DallasNews Corporation’s financial results for the fourth quarter of 2023 revealed that print circulation declined by $0.6 million, or 4.8%.

“Printing, distribution, and other revenue” fell by 18.7% in the first quarter of 2024 compared to the first quarter of 2023, according to a report, which claimed this drop was mostly due to “a decline in revenue from commercial printing and distribution, and mailed advertisements for business customers.”

Digital and print subscriber figures have also suffered over the past several years, totaling just 144,631 in 2022, a 2.3% year-over-year decline. While the total number of subscribers appears to have rebounded slightly to 145,369 in the first quarter of 2023, by June 30 of that same year, it had fallen to 142,436.

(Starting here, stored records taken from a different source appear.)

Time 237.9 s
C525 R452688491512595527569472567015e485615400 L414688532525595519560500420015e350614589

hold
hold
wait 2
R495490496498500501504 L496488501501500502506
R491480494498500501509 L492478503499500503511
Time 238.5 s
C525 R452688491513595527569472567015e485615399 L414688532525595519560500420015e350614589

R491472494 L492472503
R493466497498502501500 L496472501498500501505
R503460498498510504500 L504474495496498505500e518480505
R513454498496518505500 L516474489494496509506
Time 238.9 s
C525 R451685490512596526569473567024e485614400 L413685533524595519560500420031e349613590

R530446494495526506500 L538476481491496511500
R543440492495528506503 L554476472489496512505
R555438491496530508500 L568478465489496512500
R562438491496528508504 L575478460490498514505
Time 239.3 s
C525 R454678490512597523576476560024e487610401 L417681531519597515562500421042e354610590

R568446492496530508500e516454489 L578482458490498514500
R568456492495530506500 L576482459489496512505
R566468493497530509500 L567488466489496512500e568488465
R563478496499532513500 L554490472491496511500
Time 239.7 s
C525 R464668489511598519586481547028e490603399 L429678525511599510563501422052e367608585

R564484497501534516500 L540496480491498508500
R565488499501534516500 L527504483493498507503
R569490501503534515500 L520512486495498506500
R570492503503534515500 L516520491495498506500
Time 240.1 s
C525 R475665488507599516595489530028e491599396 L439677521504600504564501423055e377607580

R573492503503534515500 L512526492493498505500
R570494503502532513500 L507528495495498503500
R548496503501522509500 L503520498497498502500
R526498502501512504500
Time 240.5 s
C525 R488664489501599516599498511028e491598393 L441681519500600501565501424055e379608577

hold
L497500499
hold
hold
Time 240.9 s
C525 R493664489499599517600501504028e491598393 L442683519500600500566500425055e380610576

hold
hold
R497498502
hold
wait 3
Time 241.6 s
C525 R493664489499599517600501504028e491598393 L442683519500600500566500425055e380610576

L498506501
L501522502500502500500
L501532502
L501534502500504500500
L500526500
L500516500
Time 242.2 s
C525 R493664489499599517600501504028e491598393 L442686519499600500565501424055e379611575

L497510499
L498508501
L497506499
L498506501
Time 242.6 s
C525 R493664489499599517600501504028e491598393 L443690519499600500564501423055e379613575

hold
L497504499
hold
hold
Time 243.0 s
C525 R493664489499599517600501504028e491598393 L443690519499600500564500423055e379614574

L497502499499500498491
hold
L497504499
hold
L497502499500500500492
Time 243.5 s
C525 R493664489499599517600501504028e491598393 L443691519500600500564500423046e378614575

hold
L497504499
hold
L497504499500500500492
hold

As previously reported by The Dallas Express, DMN’s public editor admitted last month in an op-ed that the news outlet has a left-leaning bias in its coverage and has failed to properly give a voice to individuals who are not on the political left.

“Our Education Lab team, overseen by editor Eva-Marie Ayala, covers a host of hot-button political issues, from school choice (education savings accounts) to culture-war controversies. Readers complain that sometimes conservative voices do not show up in those stories. I would agree,” Stephen Buckley wrote in the op-ed.

Buckley admitted that improvement was needed to ensure that DMN is fair and objective. He quoted executive editor Katrice Hardy, who seemed to agree.

“Often our work can come across as lacking objectivity because we haven’t gotten the other side, but even if we haven’t, we often don’t say how we tried to reach the person. Sometimes when you’re not transparent about those efforts, it can appear as if you’ve never tried,” Hardy had said, according to Buckley.

DFW residents have previously lambasted DMN’s lack of objectivity.

“The news should be based on facts, not opinions. When media is clearly driven by political activism, most people are distrusting of it,” Texas Coalition for Kids president Kelly Neidert previously told DX.

DX reached out to DMN publisher Grant Moise for comment but did not receive a response by publication.